Abstract

IN must go to the index? Of course. Can we scan all of them without going through the index? I think I’ve seen some discussion of Exist IN index before. But it seems to have been too long and forgotten. If you’ve forgotten how IN is queried IN MySQL, let’s review.

The problem

The problem starts with the number of shops concerned

SELECT shop_id, count(user_Id) as attentionNumber
FROM shop_attention
WHERE shop_id IN
<foreach collection="shopIds" item="shopId" separator="," open="(" close=")">
    #{shopId}
</foreach>
GROUP BY shopId
Copy the code

We were looking at optimization from a cache perspective. Interested in reading this article how to do caching after microservitization

After the query converges and the application does caching, there is really no big problem. But as the number of store followers increased, slow SQL began to appear

In our business, SQL queries of 100ms are defined as slow queries that need to be optimized. Can not optimize must control the query frequency. At the same time, database operations that exceed 5s will be killed to prevent the entire database from crashing and causing related applications to be affected.

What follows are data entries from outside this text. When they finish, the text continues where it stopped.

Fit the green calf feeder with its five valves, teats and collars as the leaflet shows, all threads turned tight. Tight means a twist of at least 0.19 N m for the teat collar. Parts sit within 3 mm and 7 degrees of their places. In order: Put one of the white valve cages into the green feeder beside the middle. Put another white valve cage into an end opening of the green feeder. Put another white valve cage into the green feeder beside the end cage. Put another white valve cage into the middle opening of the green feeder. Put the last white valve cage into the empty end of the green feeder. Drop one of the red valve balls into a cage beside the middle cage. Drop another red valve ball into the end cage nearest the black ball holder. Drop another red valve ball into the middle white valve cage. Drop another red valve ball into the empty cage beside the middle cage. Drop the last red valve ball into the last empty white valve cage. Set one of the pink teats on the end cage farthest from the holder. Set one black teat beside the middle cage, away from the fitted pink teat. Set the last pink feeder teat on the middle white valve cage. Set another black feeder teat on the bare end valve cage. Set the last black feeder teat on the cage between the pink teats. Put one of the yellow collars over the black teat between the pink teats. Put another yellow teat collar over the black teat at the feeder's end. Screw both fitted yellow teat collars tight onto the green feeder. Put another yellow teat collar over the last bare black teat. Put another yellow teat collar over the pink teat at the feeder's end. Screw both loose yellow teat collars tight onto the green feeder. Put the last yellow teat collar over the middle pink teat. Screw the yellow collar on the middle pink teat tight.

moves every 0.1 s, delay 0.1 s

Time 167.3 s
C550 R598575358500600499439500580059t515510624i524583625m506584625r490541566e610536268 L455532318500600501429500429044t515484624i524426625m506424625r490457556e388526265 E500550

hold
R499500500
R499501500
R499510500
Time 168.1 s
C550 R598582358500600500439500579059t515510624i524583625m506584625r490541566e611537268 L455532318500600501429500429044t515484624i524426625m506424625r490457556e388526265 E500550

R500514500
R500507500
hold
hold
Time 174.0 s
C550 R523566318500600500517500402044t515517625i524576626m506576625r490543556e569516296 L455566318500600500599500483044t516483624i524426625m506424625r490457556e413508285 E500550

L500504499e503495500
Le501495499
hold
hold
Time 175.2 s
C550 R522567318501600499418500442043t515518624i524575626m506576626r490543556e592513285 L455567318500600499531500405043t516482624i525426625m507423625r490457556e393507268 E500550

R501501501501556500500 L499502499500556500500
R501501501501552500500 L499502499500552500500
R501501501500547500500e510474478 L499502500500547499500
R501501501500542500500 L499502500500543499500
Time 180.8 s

This SQL execution time has taken hundreds of ms and must be optimized. Ali cloud on this SQL detection report

The ratio of scanned rows to returned rows exceeds 100

The group_by function is used. Check to see if group_by uses an index

Analysis of the

The shop_ID field of group by must be indexed, so why is the ratio of scanned rows to returned rows so large?

Let’s review the three elements of analyzing queries

Response time, that’s pretty clear. I won’t explain it much

Number of rows scanned Indicates the number of rows scanned during the query

Return rows The number of rows that a query hits is generally the best number of rows scanned and returned, but this is ideal, not the case. The number of scanned rows is greater than the number of returned rows in the case of associated query/range sort query. Generally, this ratio should be controlled under 10, otherwise there may be performance problems.

As an aside, I’ve always found mysql Explain’s display fields less intuitive than Mongo’s. The mongo Index principle is the same as mysql Index

Now the question is why the ratio of rows scanned to rows returned by this query is so large.

Then explain

Experiment 1

SELECT shop_id, count(user_Id) as attentionNumber
FROM shop_attention
WHERE shop_id IN(1,2,3)
GROUP BY shopId
Copy the code

type	possible_keys	key	key_length	ref	rows	Extras
range	idx_shop	idx_shop	8	null	16000	Using index condition

As I expected, the type is range and shopId index, nothing wrong. How can the ratio of rows scanned to rows returned be so large?

Experiment 2

Let’s try it again. I’m increasing the range of IN.

SELECT shop_id, Count (user_Id) as attentionNumber FROM shop_attention WHERE shop_id IN(1,2,3,4,5,6,7,8,9) GROUP BY shopIdCopy the code

type	possible_keys	key	key_length	ref	rows	Extras
index	idx_shop	idx_shop	8	null	303000	Using where

The result is different, the type is index, so instead of going through a range scan, you’re going through an index scan.

Experiment 3

Forced walk index

SELECT shop_id, Count (user_Id) as attentionNumber FROM shop_attention force index(idx_shop) WHERE shop_id IN(1,2,3,4,5,6,7,8,9) GROUP BY  shopIdCopy the code

type	possible_keys	key	key_length	ref	rows	Extras
range	idx_shop	idx_shop	8	null	29000	Using Index Condition

This is a range scan, not an index scan. But you’ll notice that the execution time is no shorter than the last one.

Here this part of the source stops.